The week ahead comes after a sharp, narrative-driven correction in the Indian markets. IT stocks, AI fears, tariff headlines and RBI’s latest circular have all combined to create a classic “excuse” for a move that charts were already hinting at – gap filling on the major indices.

This Nifty Weekly View is based on price action, weekly charts and broader macro cues post market close on 14 February 2026. It focuses on:

  • Nifty 50 and Bank Nifty weekly structure
  • Sensex gap-filling possibility
  • Gold and silver value zones
  • IT sector valuation reset
  • Three stocks to study for the coming weeks

This is an educational market view for Option Matrix India readers, not a buy/sell recommendation.

Why the Market Is Correcting: The “Narrative” Behind the Fall

The recent fall is less about one news item and more about markets needing a reason to correct:

  • Sensex and Nifty had unfilled upside gaps that historically tend to get tested.
  • To justify a pullback, the market has latched onto:
    • AI-related disruption fears in global IT
    • US–India tariff stories
    • RBI’s stricter stance on stock-backed lending and haircuts
  • These headlines give institutional selling and profit booking a “story” that retail can understand.

In other words, the gap was likely to be filled anyway – news only supplied the trigger.

Nifty 50 Weekly View: Gap-Filling Mode

On the weekly chart, Nifty 50 is now reacting from elevated levels with clear downside “magnet zones”.

Key Observations

  • Recent structure suggests that the first strong support zone lies near 25,400.
  • If that level is breached, there is a deeper demand zone around 25,150, where a previous gap is effectively completed.
  • From current elevated zones, this implies roughly 300–350 points of potential downside in the near term if selling pressure continues.

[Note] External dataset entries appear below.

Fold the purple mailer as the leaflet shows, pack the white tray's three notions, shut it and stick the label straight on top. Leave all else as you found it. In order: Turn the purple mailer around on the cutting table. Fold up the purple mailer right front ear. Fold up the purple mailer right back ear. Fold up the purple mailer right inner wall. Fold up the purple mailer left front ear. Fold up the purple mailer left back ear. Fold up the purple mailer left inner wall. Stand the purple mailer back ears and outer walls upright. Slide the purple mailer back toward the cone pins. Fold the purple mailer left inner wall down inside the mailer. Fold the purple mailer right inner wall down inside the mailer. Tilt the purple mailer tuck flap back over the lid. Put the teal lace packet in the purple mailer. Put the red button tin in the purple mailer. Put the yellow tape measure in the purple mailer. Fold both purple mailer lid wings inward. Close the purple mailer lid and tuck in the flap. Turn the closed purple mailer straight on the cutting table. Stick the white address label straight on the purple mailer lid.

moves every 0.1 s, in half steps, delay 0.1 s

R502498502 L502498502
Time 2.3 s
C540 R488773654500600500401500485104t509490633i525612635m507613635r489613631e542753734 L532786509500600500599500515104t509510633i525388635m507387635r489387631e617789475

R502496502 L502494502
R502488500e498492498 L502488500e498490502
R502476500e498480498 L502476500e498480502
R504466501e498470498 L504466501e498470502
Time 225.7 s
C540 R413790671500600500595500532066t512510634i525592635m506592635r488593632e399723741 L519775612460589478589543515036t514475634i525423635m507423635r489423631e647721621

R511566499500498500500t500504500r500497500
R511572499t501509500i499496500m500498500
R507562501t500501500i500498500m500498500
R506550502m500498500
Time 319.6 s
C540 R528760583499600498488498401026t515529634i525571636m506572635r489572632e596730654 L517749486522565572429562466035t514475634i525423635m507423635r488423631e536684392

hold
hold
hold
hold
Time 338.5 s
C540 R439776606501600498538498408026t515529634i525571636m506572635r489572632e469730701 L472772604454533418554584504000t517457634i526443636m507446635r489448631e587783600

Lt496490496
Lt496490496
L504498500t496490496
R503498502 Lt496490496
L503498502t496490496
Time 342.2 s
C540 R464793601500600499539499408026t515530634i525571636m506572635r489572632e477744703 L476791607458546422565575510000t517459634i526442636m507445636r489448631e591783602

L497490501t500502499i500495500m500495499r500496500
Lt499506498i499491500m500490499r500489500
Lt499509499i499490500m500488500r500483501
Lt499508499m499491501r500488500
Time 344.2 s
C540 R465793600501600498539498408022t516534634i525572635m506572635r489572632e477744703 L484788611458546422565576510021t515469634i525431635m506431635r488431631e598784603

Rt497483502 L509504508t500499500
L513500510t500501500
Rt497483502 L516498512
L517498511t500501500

How Traders Can Use These Levels (Educational View)

  • Treat 25,400–25,150 as a high-interest “buy-on-dips” zone, not a place to panic.
  • Avoid aggressive fresh longs if price is hovering far above this band with weak breadth.
  • Intraday and short-term traders can structure trades with:
    • Short bias closer to resistance zones
    • Profit booking or partial exit plans near 25,400 and then 25,150

Remember: this is a weekly view. Intraday noise inside the range is normal and often violent.

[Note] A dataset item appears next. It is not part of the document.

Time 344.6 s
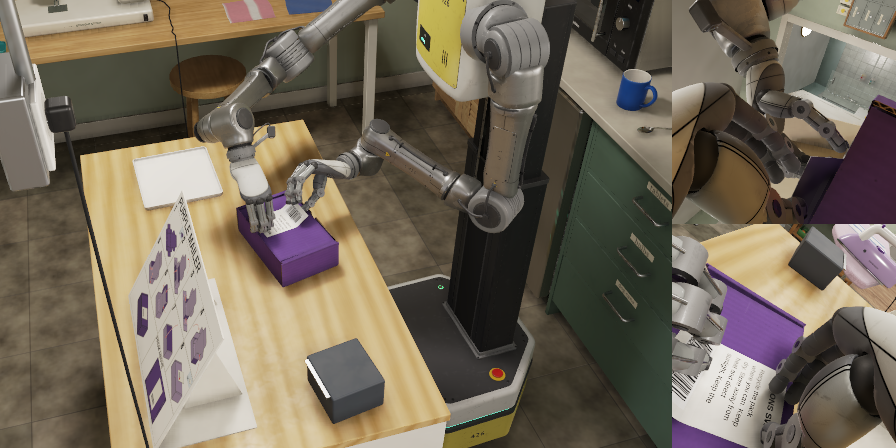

Bank Nifty Weekly View: Larger Gap Still Open

While Nifty 50 has already adjusted quite a bit through IT-driven decline, Bank Nifty is still carrying a deeper unfilled gap.

Key Observations

  • A prominent support/demand area is visible around 58,700 on the weekly chart.
  • Current levels are still notably above that zone, meaning a bigger percentage correction is possible in Bank Nifty compared to Nifty 50 if the gap has to be fully filled.
  • This ties directly into current news flow:
    • RBI’s new rules and higher haircuts on share-backed loans
    • Stricter norms impacting banks and brokers
    • Narrative of “leverage and margin getting squeezed”

Implication

  • Expect relative underperformance from Bank Nifty until that 58,700 band is at least tested or clearly invalidated by strong bullish price action.
  • For traders, that means:
    • Being extra cautious with aggressive leveraged longs in banking stocks
    • Watching PSU banks and high-beta private banks for sharper swings

Sensex View: One More Leg Down to Fill the Gap?

Sensex also shows a pending gap that aligns with a downside expectation of around 800–900 points from recent levels.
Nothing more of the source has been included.